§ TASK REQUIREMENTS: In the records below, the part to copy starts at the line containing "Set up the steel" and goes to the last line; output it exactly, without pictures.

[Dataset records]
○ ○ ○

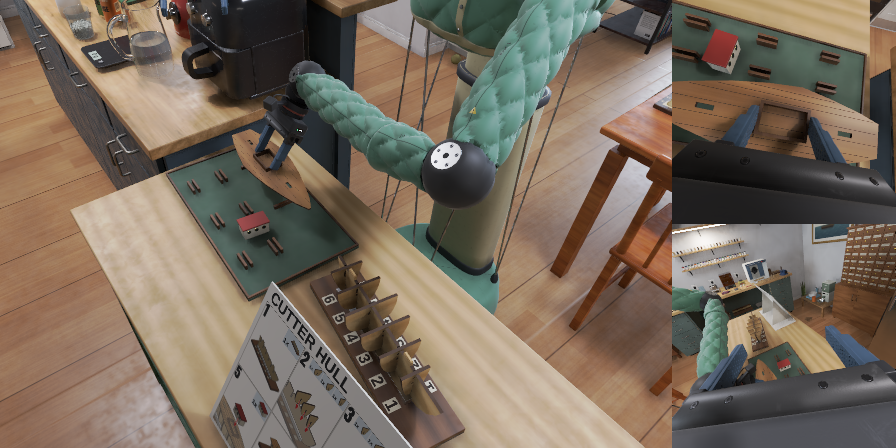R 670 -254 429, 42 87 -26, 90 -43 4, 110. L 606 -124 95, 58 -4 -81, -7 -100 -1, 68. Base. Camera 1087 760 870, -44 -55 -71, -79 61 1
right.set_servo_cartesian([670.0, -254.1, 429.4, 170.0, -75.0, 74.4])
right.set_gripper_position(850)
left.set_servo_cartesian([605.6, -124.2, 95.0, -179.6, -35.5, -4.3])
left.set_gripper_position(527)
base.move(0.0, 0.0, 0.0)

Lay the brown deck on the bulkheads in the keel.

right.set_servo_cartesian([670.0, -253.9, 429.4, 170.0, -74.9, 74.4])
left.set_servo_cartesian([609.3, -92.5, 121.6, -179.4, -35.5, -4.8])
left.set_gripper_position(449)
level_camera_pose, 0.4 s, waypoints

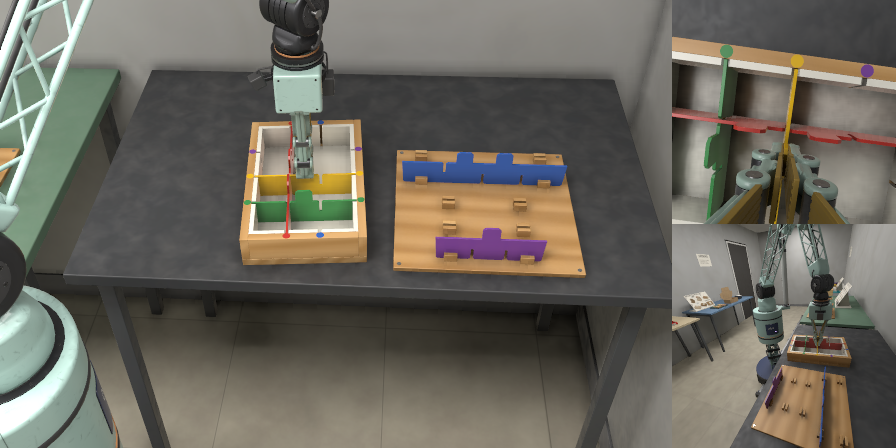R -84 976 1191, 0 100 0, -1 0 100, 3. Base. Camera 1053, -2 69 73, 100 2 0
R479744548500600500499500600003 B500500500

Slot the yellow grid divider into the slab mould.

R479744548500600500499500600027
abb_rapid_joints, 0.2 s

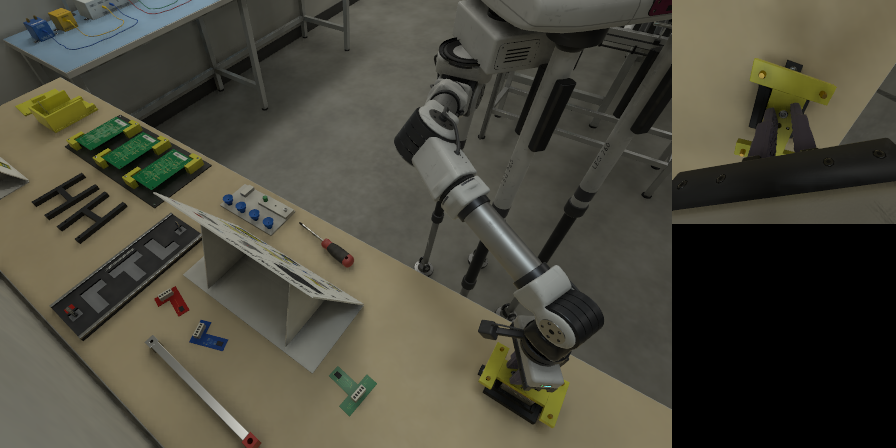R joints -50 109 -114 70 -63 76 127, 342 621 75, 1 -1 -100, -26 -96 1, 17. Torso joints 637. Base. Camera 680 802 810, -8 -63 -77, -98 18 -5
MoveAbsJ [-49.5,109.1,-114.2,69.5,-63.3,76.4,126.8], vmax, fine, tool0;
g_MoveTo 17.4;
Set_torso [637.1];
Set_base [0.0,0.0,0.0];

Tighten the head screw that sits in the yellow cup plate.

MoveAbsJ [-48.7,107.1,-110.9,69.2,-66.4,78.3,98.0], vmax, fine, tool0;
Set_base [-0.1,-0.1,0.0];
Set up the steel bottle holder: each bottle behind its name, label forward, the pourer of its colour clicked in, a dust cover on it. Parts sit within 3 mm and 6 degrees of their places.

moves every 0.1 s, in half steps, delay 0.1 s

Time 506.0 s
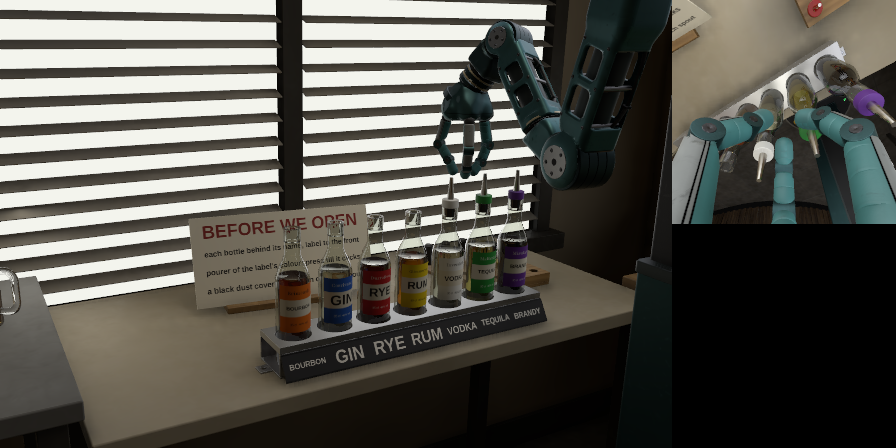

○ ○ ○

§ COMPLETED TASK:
Set up the steel bottle holder: each bottle behind its name, label forward, the pourer of its colour clicked in, a dust cover on it. Parts sit within 3 mm and 6 degrees of their places.

moves every 0.1 s, in half steps, delay 0.1 s

Time 506.0 s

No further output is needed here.